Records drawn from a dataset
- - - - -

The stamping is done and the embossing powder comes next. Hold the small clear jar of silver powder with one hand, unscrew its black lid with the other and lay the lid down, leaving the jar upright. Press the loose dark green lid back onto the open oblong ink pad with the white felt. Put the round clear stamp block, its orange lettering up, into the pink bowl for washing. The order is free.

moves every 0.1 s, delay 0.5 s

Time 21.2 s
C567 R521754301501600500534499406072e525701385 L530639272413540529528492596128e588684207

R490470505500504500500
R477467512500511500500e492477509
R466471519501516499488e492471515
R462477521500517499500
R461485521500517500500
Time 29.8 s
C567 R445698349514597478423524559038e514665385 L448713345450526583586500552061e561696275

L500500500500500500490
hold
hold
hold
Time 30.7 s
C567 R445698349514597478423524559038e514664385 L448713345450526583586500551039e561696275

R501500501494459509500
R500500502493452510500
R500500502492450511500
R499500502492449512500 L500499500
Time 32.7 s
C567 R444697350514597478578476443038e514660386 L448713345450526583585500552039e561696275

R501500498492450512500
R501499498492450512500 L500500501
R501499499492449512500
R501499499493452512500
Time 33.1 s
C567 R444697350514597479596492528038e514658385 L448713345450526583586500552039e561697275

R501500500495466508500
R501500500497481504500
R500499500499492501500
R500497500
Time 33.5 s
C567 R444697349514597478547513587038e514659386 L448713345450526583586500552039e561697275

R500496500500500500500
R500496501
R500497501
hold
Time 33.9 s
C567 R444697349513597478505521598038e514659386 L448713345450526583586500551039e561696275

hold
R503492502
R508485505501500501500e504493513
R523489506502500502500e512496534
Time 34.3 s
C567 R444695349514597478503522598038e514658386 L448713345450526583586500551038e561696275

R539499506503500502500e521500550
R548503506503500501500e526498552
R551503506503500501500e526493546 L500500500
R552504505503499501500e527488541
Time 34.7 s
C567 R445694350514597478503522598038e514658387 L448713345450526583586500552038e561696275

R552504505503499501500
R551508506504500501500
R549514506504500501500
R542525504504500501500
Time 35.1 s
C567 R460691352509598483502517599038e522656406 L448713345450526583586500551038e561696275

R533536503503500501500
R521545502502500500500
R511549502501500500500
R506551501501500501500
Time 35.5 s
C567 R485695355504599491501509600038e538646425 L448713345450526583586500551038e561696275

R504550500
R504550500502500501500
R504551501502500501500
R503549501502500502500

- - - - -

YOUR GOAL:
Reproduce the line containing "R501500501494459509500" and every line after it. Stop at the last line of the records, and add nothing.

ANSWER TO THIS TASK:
R501500501494459509500
R500500502493452510500
R500500502492450511500
R499500502492449512500 L500499500
Time 32.7 s
C567 R444697350514597478578476443038e514660386 L448713345450526583585500552039e561696275

R501500498492450512500
R501499498492450512500 L500500501
R501499499492449512500
R501499499493452512500
Time 33.1 s
C567 R444697350514597479596492528038e514658385 L448713345450526583586500552039e561697275

R501500500495466508500
R501500500497481504500
R500499500499492501500
R500497500
Time 33.5 s
C567 R444697349514597478547513587038e514659386 L448713345450526583586500552039e561697275

R500496500500500500500
R500496501
R500497501
hold
Time 33.9 s
C567 R444697349513597478505521598038e514659386 L448713345450526583586500551039e561696275

hold
R503492502
R508485505501500501500e504493513
R523489506502500502500e512496534
Time 34.3 s
C567 R444695349514597478503522598038e514658386 L448713345450526583586500551038e561696275

R539499506503500502500e521500550
R548503506503500501500e526498552
R551503506503500501500e526493546 L500500500
R552504505503499501500e527488541
Time 34.7 s
C567 R445694350514597478503522598038e514658387 L448713345450526583586500552038e561696275

R552504505503499501500
R551508506504500501500
R549514506504500501500
R542525504504500501500
Time 35.1 s
C567 R460691352509598483502517599038e522656406 L448713345450526583586500551038e561696275

R533536503503500501500
R521545502502500500500
R511549502501500500500
R506551501501500501500
Time 35.5 s
C567 R485695355504599491501509600038e538646425 L448713345450526583586500551038e561696275

R504550500
R504550500502500501500
R504551501502500501500
R503549501502500502500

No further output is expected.